Now let’s insert some data:

import bonobo
import bonobo_sqlalchemy


def get_graph(**options):
    graph = bonobo.Graph()
    graph.add_chain(
        bonobo_sqlalchemy.Select('SELECT * FROM test_in', limit=100),
        bonobo_sqlalchemy.InsertOrUpdate('test_out')
    )

    return graph

If you check the test_out table, it should now have the data.

Reference

bonobo_sqlalchemy

class Select(*args, **kwargs)[source]

Bases: bonobo.config.configurables.Configurable

Reads data from a database using a SQL query and a limit-offset based pagination.

Example:

Select('SELECT * from foo;')

Caveats:

We’re using “limit-offset” pagination, but limit-offset pagination can be inconsistent.

Suppose a user moves from page n to n+1 while simultaneously a new element is inserted into page n. This will cause both a duplication (the previously-final element of page n is pushed into page n+1) and an omission (the new element). Alternatively consider an element removed from page n just as the user moves to page n+1. The previously initial element of page n+1 will be shifted to page n and be omitted.

A better implementation could be to use database-side cursors, to have the external system mark the last row extracted and “stabilize” pagination. Here is an example of how this can be done (although it’s not implemented in bonobo-sqlalchemy, for now).

-- We must be in a transaction
BEGIN;
-- Open a cursor for a query
DECLARE select_cursor CURSOR FOR SELECT * FROM foo;
-- Retrieve ten rows
FETCH 10 FROM select_cursor;
-- ...
-- Retrieve ten more from where we left off
FETCH 10 FROM select_cursor;
-- All done
COMMIT;
Parameters
  • query (str) –

    The actual SQL query to run.

    Default: ‘SELECT 1’

  • pack_size (int) –

    How many rows to retrieve at once.

    Default: 1000

  • limit (int) – Maximum rows to retrieve, in total.

  • engine (str) –

    Database connection (an sqlalchemy.engine).

    Default: ‘sqlalchemy.engine’

Custom instance builder. If not all options are fulfilled, will return a PartiallyConfigured instance which is just a functools.partial object that behaves like a Configurable instance.

The special _final argument can be used to force final instance to be created, or an error raised if options are missing.

Parameters
  • args

  • _final – bool

  • kwargs

Returns

Configurable or PartiallyConfigured

formatter(context, index, row)[source]

Formats a result row into whataver you need to send on this transformations’ output stream.

Parameters
  • context

  • index

  • row

Returns

mixed

engine

Database connection (an sqlalchemy.engine).

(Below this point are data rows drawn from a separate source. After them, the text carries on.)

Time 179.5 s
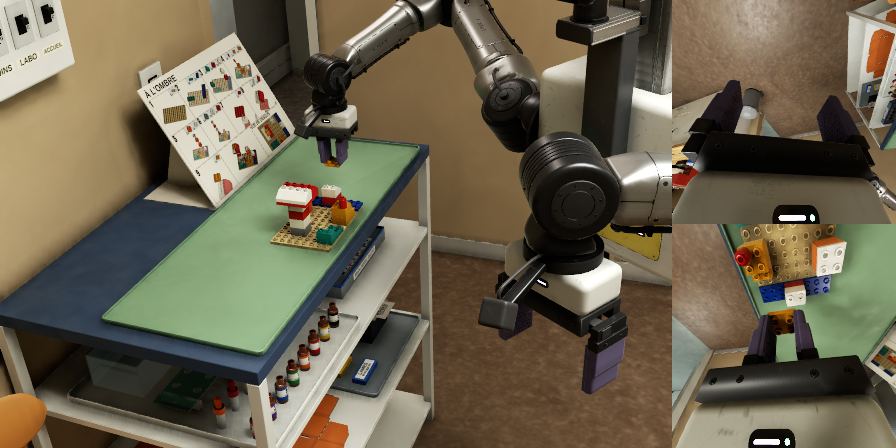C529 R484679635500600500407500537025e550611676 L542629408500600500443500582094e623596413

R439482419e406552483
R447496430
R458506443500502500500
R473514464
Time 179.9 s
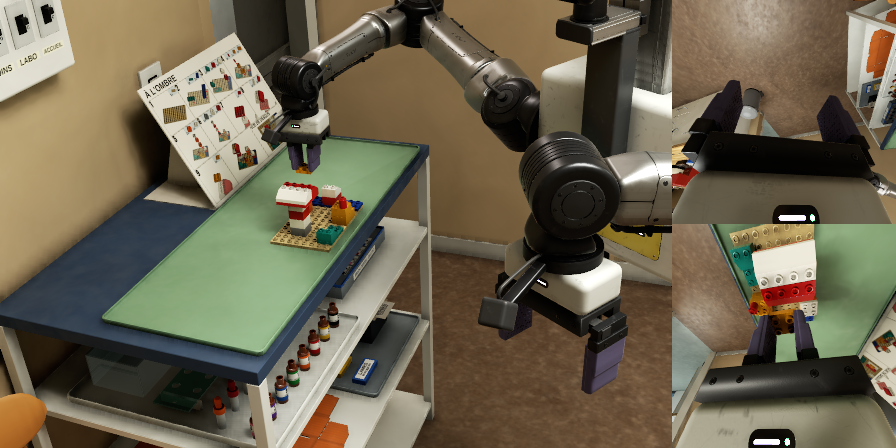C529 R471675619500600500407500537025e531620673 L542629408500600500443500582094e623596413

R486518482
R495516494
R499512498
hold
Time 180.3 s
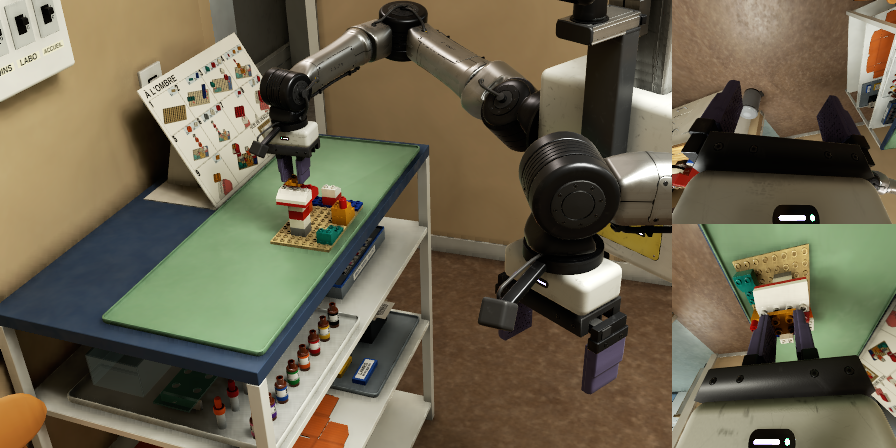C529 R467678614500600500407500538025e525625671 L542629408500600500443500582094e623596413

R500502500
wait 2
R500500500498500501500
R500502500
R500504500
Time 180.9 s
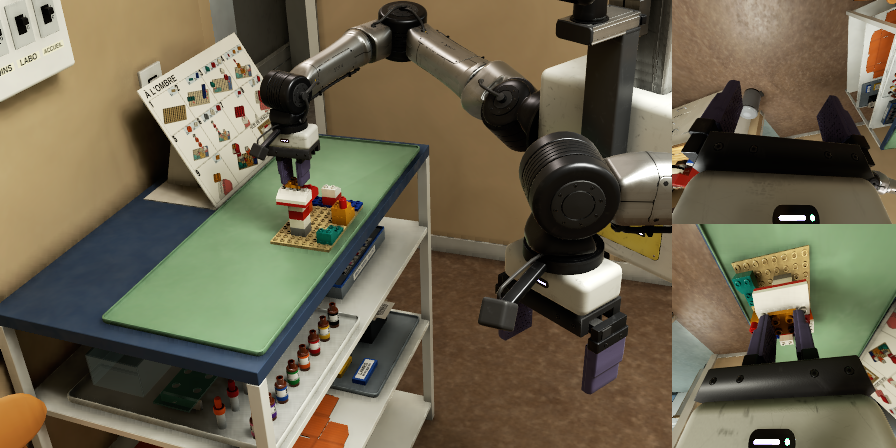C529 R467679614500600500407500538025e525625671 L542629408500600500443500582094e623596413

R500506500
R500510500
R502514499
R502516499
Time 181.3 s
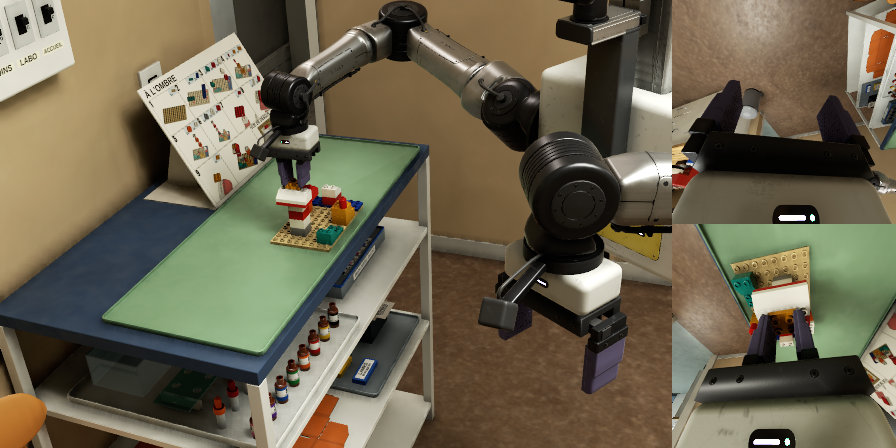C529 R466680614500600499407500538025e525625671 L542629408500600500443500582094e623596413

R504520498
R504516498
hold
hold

Default: ‘sqlalchemy.engine’

limit

Maximum rows to retrieve, in total.

pack_size

How many rows to retrieve at once.

Default: 1000

property parameters

Provide parameters for input query.

See https://www.python.org/dev/peps/pep-0249/#paramstyle

Returns

dict

query

The actual SQL query to run.

Default: ‘SELECT 1’

class InsertOrUpdate(*args, **kwargs)[source]

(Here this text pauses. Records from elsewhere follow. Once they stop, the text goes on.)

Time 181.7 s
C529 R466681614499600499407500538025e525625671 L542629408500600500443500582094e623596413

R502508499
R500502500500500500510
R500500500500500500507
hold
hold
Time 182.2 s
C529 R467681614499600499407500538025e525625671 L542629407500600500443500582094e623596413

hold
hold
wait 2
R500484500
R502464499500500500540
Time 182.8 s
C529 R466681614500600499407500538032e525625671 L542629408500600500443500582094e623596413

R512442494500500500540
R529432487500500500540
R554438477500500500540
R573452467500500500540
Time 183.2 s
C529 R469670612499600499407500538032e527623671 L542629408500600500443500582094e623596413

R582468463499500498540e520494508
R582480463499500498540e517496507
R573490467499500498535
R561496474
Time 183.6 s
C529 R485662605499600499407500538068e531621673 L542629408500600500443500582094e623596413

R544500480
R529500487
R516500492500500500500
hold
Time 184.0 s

Bases: bonobo.config.configurables.Configurable

TODO: fields vs columns, choose a name (XXX)

Maybe the obvious choice is to keep “field” for row fields, as it’s already the name used by bonobo, and call the database columns “columns”.

Parameters
  • table_name (str) –

  • fetch_columns (tuple) –

  • insert_only_fields (tuple) –

  • discriminant (tuple) –

  • created_at_field (str) –

  • updated_at_field (str) –

  • allowed_operations (tuple) –

  • buffer_size (int) –

  • engine (str) –

Custom instance builder. If not all options are fulfilled, will return a PartiallyConfigured instance which is just a functools.partial object that behaves like a Configurable instance.

The special _final argument can be used to force final instance to be created, or an error raised if options are missing.

Parameters
  • args

  • _final – bool

  • kwargs

Returns

Configurable or PartiallyConfigured

add_fetch_columns(*columns, **aliased_columns)[source]
commit(table, connection, buffer, force=False)[source]
find(connection, table, row)[source]
get_columns_for(column_names, row, dbrow=None)[source]

Retrieve list of table column names for which we have a value in given hash.

insert_or_update(table, connection, row)[source]

Actual database load transformation logic, without the buffering / transaction logic.

allowed_operations
buffer_size
create_buffer
create_connection
create_table
created_at_field
discriminant
engine
fetch_columns
insert_only_fields
table_name
updated_at_field